KCentreRadius() scores any centre set by its covering radius (lower is better). CDSh covers at least as tightly as the Gonzalez 2-approximation baseline:
ff <- FarFirst(4L, eurodist, strategy = "peripheral")
c(KCentre = KCentreRadius(eurodist, centres),
FarFirst = KCentreRadius(eurodist, ff))
#> KCentre FarFirst
#> 1011 1209Like MinDist(), KCentreRadius() accepts a points coordinate matrix, allowing it to score a selection on a set of points whose distance matrix would be too large to fit in memory.
Exact solver
For small instances, ExactKCentre() finds the optimal solution, using a minimum-set-cover integer program approach akin to ExactMaxMin(), and using again the highs solver.
kc <- ExactKCentre(4L, eurodist)
kc
#> 4 centres (6 7 14 19) by exact MILP (highs), proven optimal, covering radius = 1011
attr(kc, "proven") # TRUE ⟹ radius is the global covering optimum
#> [1] TRUEThe covering optimum is sometimes attained by fewer centres (once every point is covered, extra centres cannot lower the radius); indices then has length below the requested number, and the reported radius is still the proven optimum. ExactKCentre() is NP-hard, so — like ExactMaxMin() — it is a ground-truth reference for small instances, not a scalable method.
The dispersion and covering optima differ even on this small example: dispersion selects cities at the rim of the map, while covering pulls inward to keep every city near a centre.
disp <- ExactMaxMin(4L, eurodist)
labels(eurodist)[disp] # dispersion: pushed to the extremes
#> [1] "Athens" "Lisbon" "Milan" "Stockholm"

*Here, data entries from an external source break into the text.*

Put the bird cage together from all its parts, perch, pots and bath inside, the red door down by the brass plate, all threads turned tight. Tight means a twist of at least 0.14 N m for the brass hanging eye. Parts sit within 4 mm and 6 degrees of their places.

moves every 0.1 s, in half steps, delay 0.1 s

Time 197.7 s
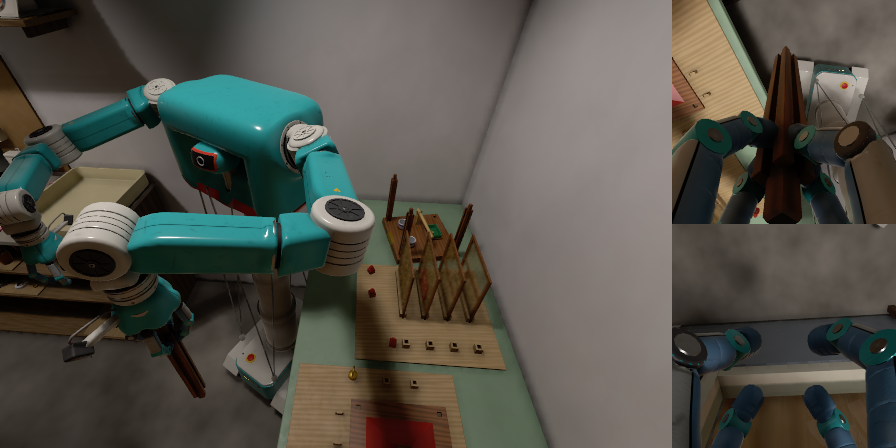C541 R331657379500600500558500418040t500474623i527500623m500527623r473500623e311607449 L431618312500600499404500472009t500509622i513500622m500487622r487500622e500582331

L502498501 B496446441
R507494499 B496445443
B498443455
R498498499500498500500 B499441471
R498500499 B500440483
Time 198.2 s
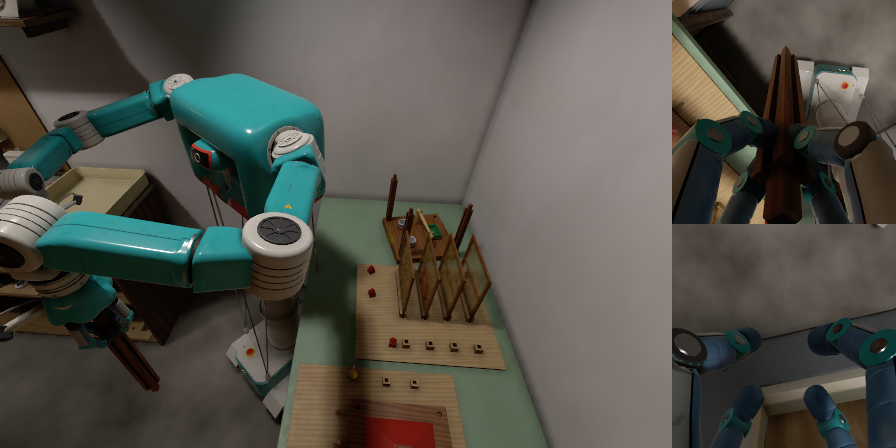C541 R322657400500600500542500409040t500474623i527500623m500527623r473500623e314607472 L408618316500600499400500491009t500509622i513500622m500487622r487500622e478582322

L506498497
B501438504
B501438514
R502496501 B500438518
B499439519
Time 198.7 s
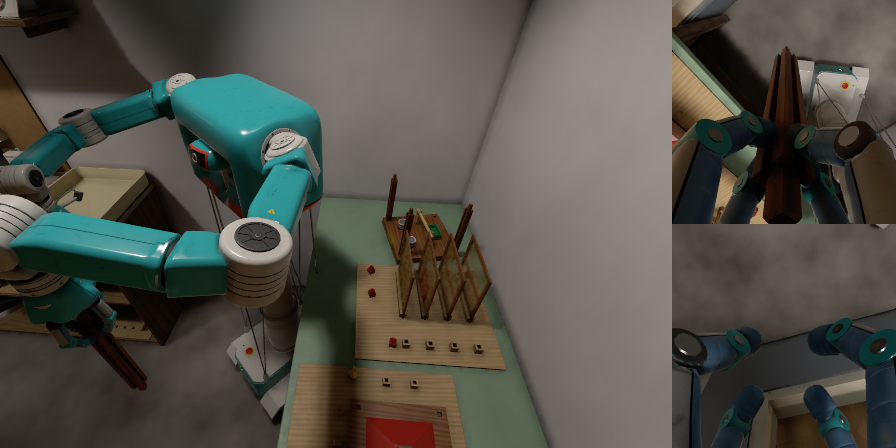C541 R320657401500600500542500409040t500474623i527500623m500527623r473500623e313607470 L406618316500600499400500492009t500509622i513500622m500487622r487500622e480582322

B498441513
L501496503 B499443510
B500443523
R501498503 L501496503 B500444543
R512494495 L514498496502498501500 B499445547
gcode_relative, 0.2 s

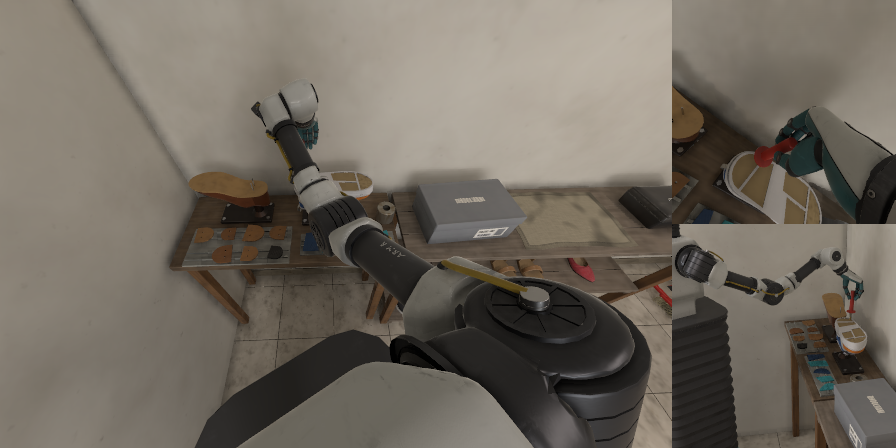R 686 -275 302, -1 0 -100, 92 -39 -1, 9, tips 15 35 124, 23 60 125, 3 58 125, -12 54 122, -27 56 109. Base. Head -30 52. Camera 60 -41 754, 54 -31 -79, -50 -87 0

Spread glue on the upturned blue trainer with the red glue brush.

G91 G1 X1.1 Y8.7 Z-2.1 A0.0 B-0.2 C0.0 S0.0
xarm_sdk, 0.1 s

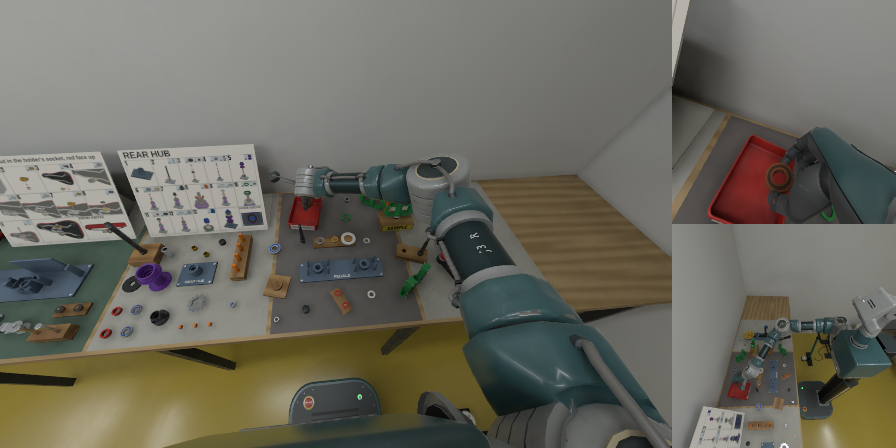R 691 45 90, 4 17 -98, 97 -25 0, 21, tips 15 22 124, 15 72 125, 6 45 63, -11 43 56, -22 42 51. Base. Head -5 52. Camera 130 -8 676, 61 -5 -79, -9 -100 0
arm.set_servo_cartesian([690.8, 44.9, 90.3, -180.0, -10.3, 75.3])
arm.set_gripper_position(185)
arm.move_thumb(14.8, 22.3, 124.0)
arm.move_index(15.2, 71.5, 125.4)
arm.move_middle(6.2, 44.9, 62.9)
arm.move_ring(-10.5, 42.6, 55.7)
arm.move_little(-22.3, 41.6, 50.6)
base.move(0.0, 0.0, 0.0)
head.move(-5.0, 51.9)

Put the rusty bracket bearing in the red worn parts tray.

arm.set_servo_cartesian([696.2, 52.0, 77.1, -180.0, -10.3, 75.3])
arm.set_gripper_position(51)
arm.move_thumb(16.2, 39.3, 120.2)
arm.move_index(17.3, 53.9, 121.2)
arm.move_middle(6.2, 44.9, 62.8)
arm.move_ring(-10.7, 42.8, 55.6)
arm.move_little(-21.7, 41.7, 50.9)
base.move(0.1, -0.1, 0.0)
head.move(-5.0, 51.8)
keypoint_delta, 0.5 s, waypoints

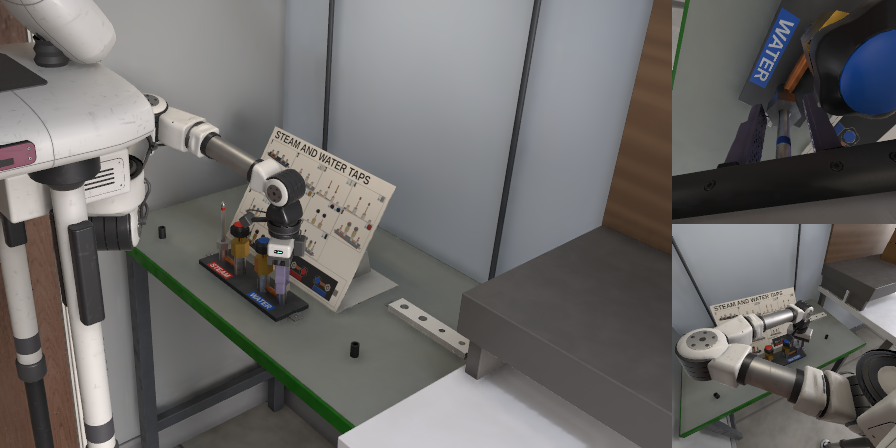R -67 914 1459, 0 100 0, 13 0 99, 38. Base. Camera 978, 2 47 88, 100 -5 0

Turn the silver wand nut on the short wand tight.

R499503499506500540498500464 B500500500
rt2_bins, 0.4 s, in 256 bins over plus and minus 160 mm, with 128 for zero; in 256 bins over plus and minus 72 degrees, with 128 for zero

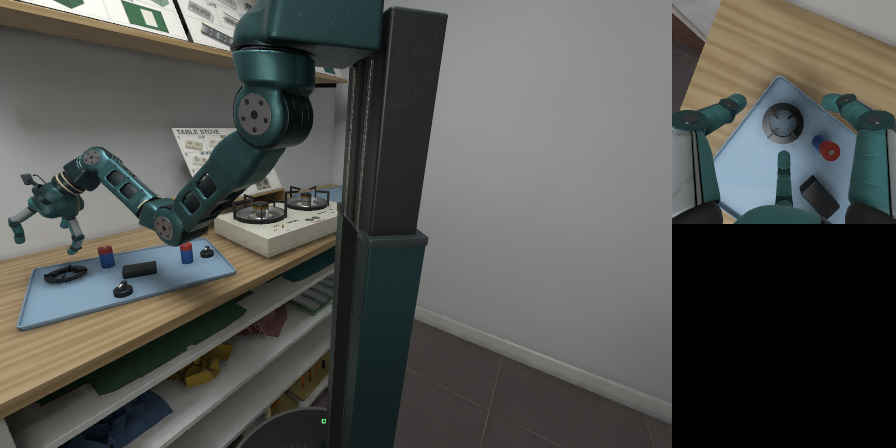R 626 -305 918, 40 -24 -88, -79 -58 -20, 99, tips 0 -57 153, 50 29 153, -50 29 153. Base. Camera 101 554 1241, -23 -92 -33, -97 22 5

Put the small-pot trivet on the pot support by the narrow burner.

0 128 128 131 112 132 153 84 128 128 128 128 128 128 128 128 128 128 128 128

labels(eurodist)[kc] # covering: pulled toward the interior
#> [1] "Cologne" "Copenhagen" "Madrid" "Rome"When to use which method
For dispersion (spread the selection; maximize Tk):
| Scenario | Recommended |
|---|---|
| Speed matters most |
FarFirst() (ensemble default) |
| Deterministic, good quality valued | DropAdd() |
Best quality, set.seed() for reproducibility |
Grasp() |
| N > 46 000 (distance matrix infeasible) |
DropAdd(points = ...) or FarFirst(points = ...)
|
| Arbitrary metric with no coordinate embedding | FarFirst(<column function>, N = ...) |
| Proven optimum, N ≤ ~ 25–30, highs installed | ExactMaxMin() |
| Score a selection’s Tk | MinDist() |
For covering (minimise the radius; no point far from a centre):
| Scenario | Recommended |
|---|---|
| Near-optimal covering, fast and deterministic |
KCentre() (CDSh) |
| Quick 2-approximation baseline | FarFirst(strategy = "peripheral") |
| Proven optimum, small N, highs installed | ExactKCentre() |
| Score a centre set’s covering radius (matrix-free at large N) | KCentreRadius(points = ...) |
Related problems
MaxMin selects a subset from a given set of elements. Several established packages solve neighbouring objectives:
-
k-medoids / k-median selects elements that minimize the mean distance from each element to its nearest centre. Implementations include:
-
cluster::pam(): generates the full O(N²) dissimilarity matrix, and hence caps at n ≤ 65 536; -
banditpam, a matrix-free \(O(N \log N)\) implementation restricted to coordinate data; -
cluster::clara()(PAM / FastPAM / FasterPAM); -
ClusterR::Cluster_Medoids().
-
k-means (
stats::kmeans()) selects elements so as to minimize the within-cluster sum of squares around centres that are coordinate means, not data points; as such, it applies only to Euclidean coordinates. k-means++ (TreeDist::KMeansPP()) initializes its selection using D²-weighted seeding, a randomized relative ofFarFirst()’s farthest-first traversal.maximinsolves the related design problem of adding new points at positions that maximize the minimum inter-point distance.